Zero's tablet state now contains composite keys for each (predicate, label) pair:

0-Document.name             → group 1 (unlabeled)
0-Document.name@secret      → group 2
0-Document.name@top_secret  → group 3

A query like has(Document.name) fans out to all three groups and merges the results.

Implementation breakdown

Composite tablet keys (protos/pb/labeled.go)

  • TabletKey(pred, label)"pred@label" (or bare "pred" when unlabeled)
  • ParseTabletKey(key) → splits back into (pred, label)
  • These are the encoding/decoding for the flat proto map<string, Tablet>

dgraph.label as a reserved predicate (schema/schema.go, x/keys.go)

  • Registered in initialSchemaInternal with string type + exact index
  • Added to starAllPredicateMap so * queries include it

Entity label cache (worker/entity_label_cache.go — new file)

  • Concurrency-safe UID → label map on Alpha (1M entries, ~16MB)
  • Avoids querying group 1 for every mutation to resolve an entity's label
  • Cleared on DropAll (worker/draft.go)

Two-phase mutation routing (worker/mutation.go)

  • Phase 1: Scan mutation edges for dgraph.label to build entity → label batch map
  • Phase 2: Route each edge using resolveLabel(uid, batchLabels) — checks batch → cache → group-1 read
  • Reserved predicates (dgraph.type, dgraph.label, ACL) still use predicate-level routing

Zero state machine (dgraph/cmd/zero/raft.go, zero.go)

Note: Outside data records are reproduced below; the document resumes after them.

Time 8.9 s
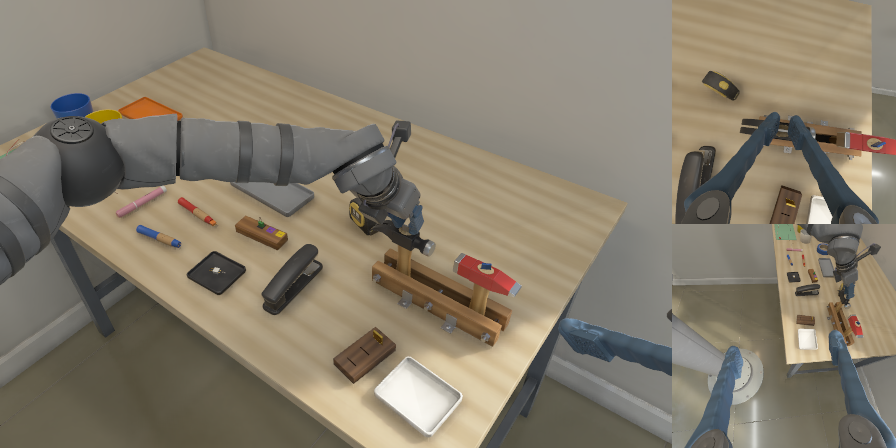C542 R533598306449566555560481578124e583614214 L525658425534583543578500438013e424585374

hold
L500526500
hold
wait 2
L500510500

  • handleTablet stores/looks up tablets using composite keys
  • Duplicate detection uses servingTablet(pred, label) — multiple groups CAN serve the same predicate with different labels
  • ShouldServe updated: when a group requests a predicate it already serves (under a different label), return the matching label tablet

Query fan-out (worker/task.go, worker/sort.go)

  • AllTablets(pred) returns all label variants of a predicate from the tablet cache
  • ProcessTaskOverNetwork / SortOverNetwork: if multiple label tablets exist, dispatch to all groups in parallel and merge
  • mergeResults / mergeSortResults: concatenate UID matrices, value matrices, counts; sort merged UIDs for downstream binary search

Oracle commit validation (dgraph/cmd/zero/oracle.go)

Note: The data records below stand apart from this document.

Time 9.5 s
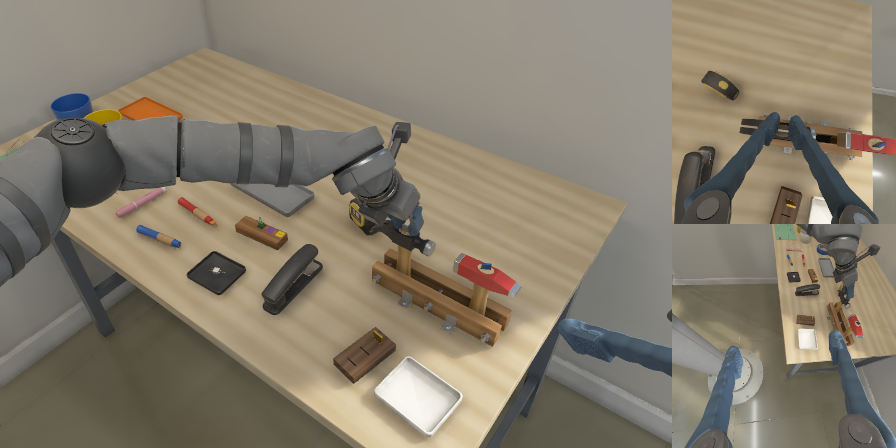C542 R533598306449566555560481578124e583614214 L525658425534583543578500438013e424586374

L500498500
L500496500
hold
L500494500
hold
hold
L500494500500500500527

  • ServingTablets(pred) returns all groups serving a predicate
  • Commit validation checks if the committing group is any of them (not just the single tablet owner)

Proposal validation (worker/proposal.go)

  • checkTablet switched from Tablet(pred, label) to BelongsToReadOnly(pred, 0) which uses GetForGroup — avoids depending on schema.State().GetLabel() which returns a single label and may not match the receiving group's label tablet

TabletIndex data structure (protos/pb/labeled.go)

  • Nested map[pred]map[label]*Tablet for O(1) lookups
  • Replaces three O(n) flat-map patterns introduced by the composite key design:
    • ServingTablet fallback loop scanning all tablets via ParseTabletKey
    • AllTablets walking the entire flat map filtering by predicate prefix
    • applyState two-pass group ordering to guarantee bare-key → own-group mapping
  • Read cache rebuilt from authoritative flat proto maps after every write

New files

File Purpose
protos/pb/tablet_index_test.go TabletIndex unit tests (7 tests)
protos/pb/labeled_test.go TabletKey/ParseTabletKey unit tests
worker/entity_label_cache.go UID → label cache
worker/entity_label_cache_test.go Entity label cache tests

Test results

  • 7/7 TabletIndex unit tests pass
  • 27/27 systest/label integration tests pass, including:
    • TestEntityLevelRouting — 3 entities, 3 groups, fan-out query returns all
    • TestLabelAuthNoLevel — regression test for fallback-free ServingTablet
    • TestLabeledPredicateCannotBeMoved — labeled predicate stays pinned

Diff stats

20 files changed, 2569 insertions(+), 112 deletions(-)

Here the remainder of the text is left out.